Number of input points must be 4. Object points must be defined in the following order:
- point 0: [-squareLength / 2, squareLength / 2, 0]
- point 1: [ squareLength / 2, squareLength / 2, 0]
- point 2: [ squareLength / 2, -squareLength / 2, 0]
- point 3: [-squareLength / 2, -squareLength / 2, 0]
- for all the other flags, number of input points must be >= 4 and object points can be in any configuration.
@param objectPoints Array of object points in the object coordinate space, Nx3 1-channel or
1xN/Nx1 3-channel, where N is the number of points. vector\<Point3d\> can be also passed here.
@param imagePoints Array of corresponding image points, Nx2 1-channel or 1xN/Nx1 2-channel,
where N is the number of points. vector\<Point2d\> can be also passed here.
@param cameraMatrix Input camera intrinsic matrix \f$\cameramatrix{A}\f$ .
@param distCoeffs Input vector of distortion coefficients
\f$\distcoeffs\f$. If the vector is NULL/empty, the zero distortion coefficients are
assumed.
@param rvec Output rotation vector (see @ref Rodrigues ) that, together with tvec, brings points from
the model coordinate system to the camera coordinate system.
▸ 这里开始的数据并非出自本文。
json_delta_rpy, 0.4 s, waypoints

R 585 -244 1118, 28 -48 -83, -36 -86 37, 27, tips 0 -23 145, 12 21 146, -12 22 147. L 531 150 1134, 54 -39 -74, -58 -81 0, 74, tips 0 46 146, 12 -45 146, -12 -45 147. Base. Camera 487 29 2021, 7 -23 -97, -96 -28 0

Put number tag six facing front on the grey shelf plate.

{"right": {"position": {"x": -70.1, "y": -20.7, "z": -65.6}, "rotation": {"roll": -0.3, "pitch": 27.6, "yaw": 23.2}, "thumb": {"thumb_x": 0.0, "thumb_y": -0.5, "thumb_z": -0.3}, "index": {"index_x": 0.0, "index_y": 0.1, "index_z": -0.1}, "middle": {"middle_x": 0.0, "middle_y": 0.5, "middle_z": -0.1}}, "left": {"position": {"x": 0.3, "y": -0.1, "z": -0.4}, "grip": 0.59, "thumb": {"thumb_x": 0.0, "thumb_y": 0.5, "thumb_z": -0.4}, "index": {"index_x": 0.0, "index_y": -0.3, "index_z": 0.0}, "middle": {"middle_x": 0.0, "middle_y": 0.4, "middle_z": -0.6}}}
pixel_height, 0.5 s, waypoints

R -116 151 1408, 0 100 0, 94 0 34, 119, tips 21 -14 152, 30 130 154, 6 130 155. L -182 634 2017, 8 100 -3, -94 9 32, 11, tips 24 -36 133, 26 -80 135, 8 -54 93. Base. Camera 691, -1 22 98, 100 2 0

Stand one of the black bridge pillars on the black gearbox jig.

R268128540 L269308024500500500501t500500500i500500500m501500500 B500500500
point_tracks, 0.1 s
@param tvec Output translation vector.
@param useExtrinsicGuess Parameter used for #SOLVEPNP_ITERATIVE. If true (1), the function uses
the provided rvec and tvec values as initial approximations of the rotation and translation
vectors, respectively, and further optimizes them.
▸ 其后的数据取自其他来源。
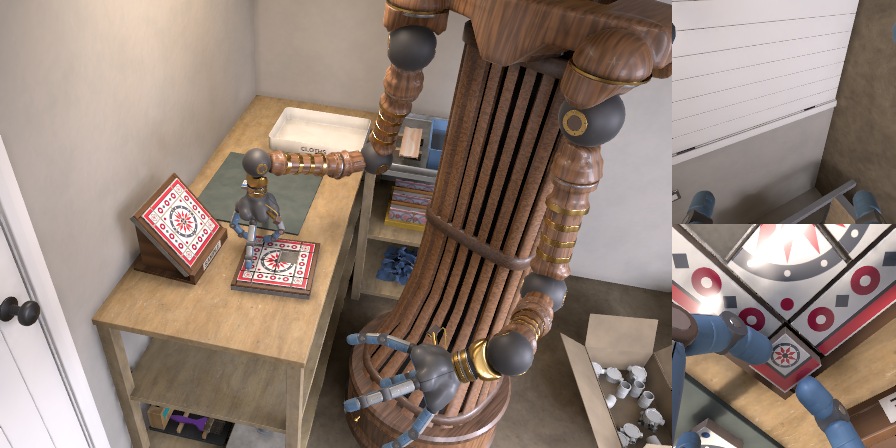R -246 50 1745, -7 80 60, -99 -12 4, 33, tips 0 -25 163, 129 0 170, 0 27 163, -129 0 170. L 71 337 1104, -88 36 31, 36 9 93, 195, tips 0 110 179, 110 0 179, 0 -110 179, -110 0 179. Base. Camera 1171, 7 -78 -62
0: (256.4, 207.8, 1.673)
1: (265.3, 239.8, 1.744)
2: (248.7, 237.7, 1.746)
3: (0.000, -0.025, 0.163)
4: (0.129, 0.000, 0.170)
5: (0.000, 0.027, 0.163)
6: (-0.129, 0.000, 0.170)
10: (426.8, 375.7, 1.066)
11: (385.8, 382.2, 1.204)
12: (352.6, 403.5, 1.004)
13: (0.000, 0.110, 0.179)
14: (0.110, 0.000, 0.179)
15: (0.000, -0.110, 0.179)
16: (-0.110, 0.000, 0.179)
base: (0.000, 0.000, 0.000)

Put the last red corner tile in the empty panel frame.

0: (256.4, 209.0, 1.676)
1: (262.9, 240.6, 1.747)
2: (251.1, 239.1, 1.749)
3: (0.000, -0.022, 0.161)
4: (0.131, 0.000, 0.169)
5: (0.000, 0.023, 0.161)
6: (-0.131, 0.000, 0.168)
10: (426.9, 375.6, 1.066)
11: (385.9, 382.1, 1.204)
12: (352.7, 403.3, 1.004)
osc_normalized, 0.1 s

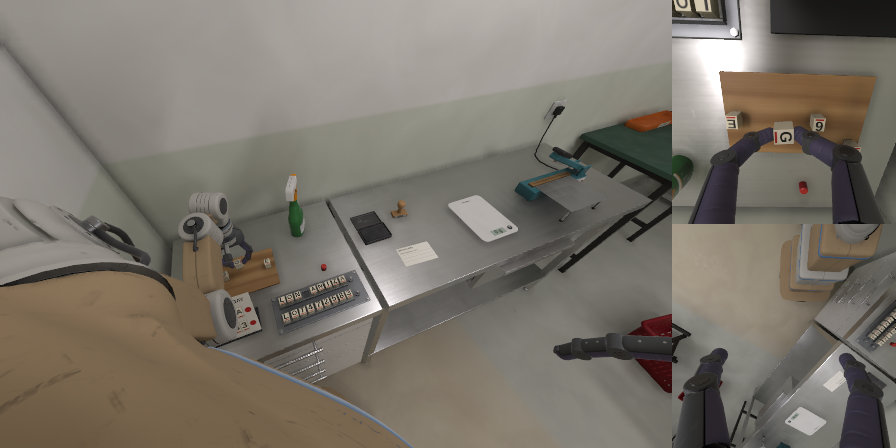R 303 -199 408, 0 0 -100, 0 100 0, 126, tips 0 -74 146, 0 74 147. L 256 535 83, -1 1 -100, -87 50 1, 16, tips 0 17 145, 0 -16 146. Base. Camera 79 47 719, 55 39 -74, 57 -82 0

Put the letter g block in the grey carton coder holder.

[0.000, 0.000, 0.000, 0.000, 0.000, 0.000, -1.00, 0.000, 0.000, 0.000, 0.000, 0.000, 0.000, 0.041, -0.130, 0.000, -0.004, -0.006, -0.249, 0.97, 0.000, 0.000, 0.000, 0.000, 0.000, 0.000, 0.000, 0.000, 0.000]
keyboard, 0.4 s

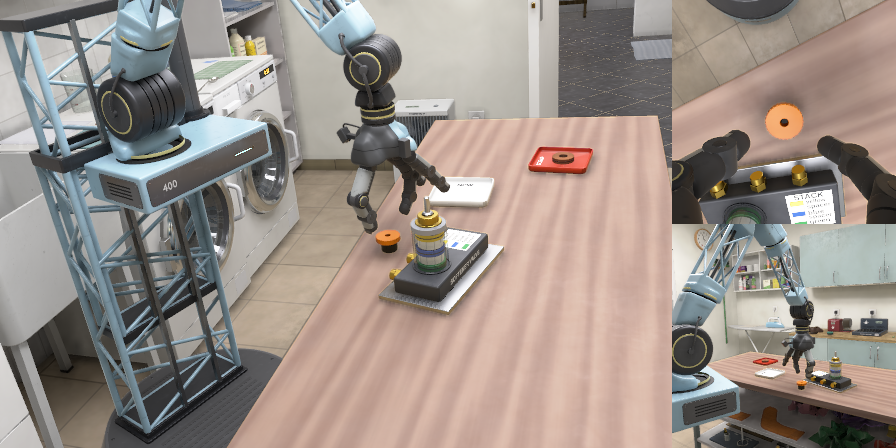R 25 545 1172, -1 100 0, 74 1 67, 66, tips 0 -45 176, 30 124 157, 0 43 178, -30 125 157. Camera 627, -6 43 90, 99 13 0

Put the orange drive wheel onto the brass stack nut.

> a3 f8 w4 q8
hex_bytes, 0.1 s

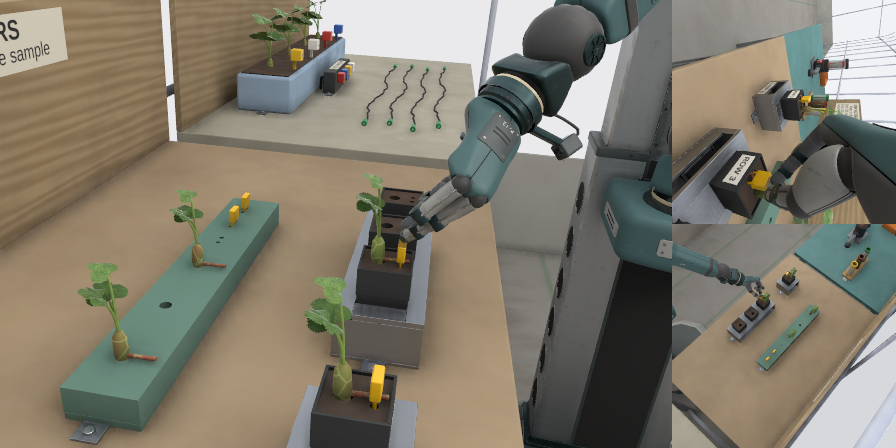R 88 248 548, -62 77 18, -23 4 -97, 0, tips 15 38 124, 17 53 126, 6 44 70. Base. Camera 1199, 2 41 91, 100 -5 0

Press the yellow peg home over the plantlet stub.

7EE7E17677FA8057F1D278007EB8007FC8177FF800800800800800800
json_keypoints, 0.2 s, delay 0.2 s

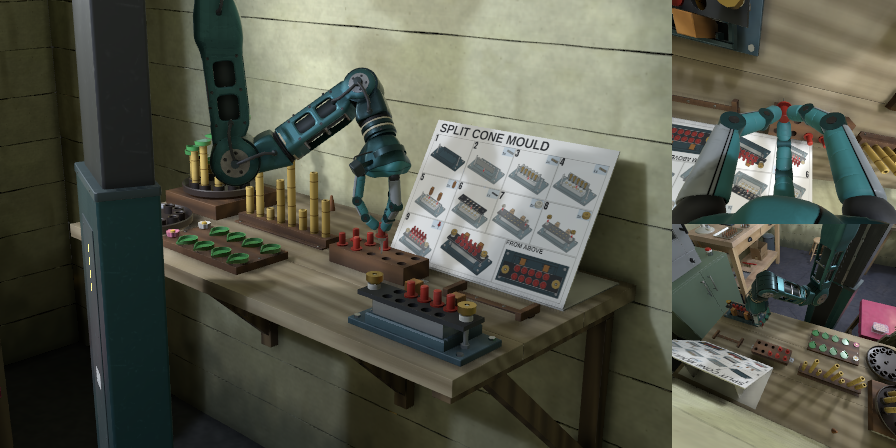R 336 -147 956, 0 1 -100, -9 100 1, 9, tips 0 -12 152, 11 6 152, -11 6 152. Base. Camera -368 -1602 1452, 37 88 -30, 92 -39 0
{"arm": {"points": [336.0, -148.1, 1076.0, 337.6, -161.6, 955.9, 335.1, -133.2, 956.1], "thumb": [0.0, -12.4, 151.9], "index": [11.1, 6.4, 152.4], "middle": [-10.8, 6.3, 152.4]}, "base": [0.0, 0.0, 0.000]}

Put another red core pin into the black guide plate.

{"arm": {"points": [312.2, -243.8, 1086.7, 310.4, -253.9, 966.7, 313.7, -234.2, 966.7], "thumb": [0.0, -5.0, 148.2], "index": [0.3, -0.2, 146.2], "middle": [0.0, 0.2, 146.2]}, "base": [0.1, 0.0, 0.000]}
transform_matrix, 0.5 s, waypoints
@param flags Method for solving a PnP problem: see @ref calib3d_solvePnP_flags
More information about Perspective-n-Points is described in @ref calib3d_solvePnP
@note
- An example of how to use solvePnP for planar augmented reality can be found at
opencv_source_code/samples/python/plane_ar.py
- If you are using Python:
- Numpy array slices won't work as input because solvePnP requires contiguous
arrays (enforced by the assertion using cv::Mat::checkVector() around line 55 of
modules/calib3d/src/solvepnp.cpp version 2.4.9)
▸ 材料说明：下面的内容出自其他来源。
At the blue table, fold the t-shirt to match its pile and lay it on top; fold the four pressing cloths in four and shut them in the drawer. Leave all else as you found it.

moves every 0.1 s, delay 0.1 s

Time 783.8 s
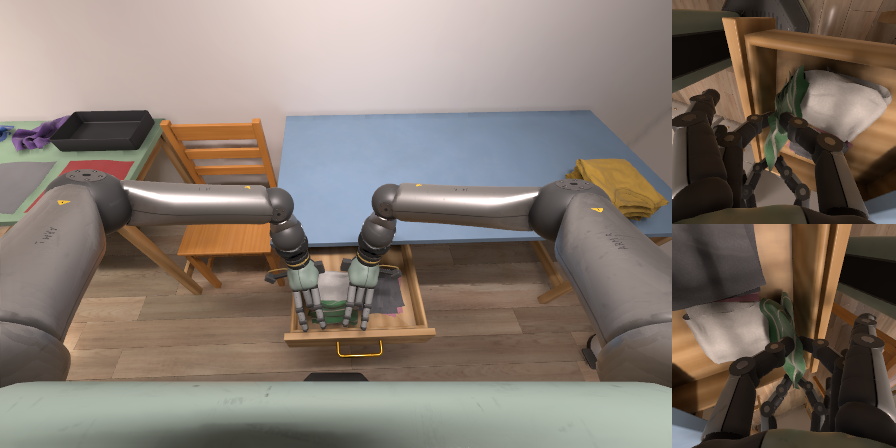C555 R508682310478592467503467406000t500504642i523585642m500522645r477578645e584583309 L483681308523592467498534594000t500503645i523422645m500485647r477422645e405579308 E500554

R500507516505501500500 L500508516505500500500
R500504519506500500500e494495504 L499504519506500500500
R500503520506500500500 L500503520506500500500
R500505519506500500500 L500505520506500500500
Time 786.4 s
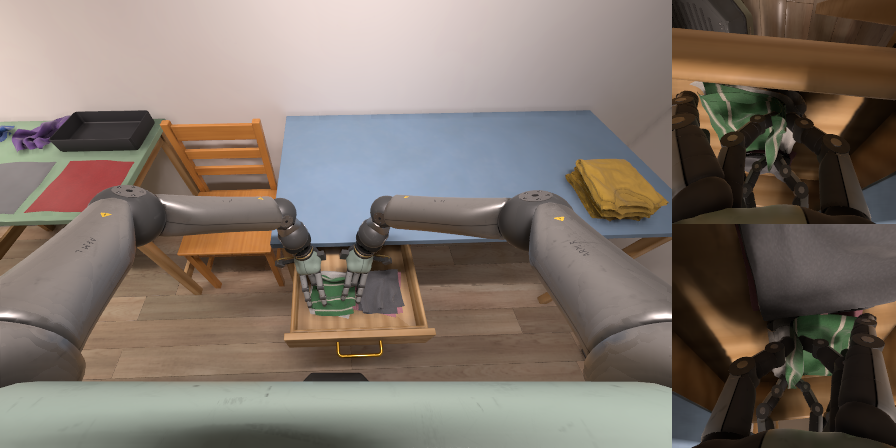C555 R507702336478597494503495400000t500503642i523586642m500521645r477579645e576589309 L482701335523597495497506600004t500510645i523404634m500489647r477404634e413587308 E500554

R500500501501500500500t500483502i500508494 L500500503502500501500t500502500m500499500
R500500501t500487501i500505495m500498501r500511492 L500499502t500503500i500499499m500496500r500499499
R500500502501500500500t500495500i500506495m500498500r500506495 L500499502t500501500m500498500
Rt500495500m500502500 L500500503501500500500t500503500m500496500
- The P3P algorithm requires image points to be in an array of shape (N,1,2) due
to its calling of #undistortPoints (around line 75 of modules/calib3d/src/solvepnp.cpp version 2.4.9)
which requires 2-channel information.
- Thus, given some data D = np.array(...) where D.shape = (N,M), in order to use a subset of
it as, e.g., imagePoints, one must effectively copy it into a new array: imagePoints =
np.ascontiguousarray(D[:,:2]).reshape((N,1,2))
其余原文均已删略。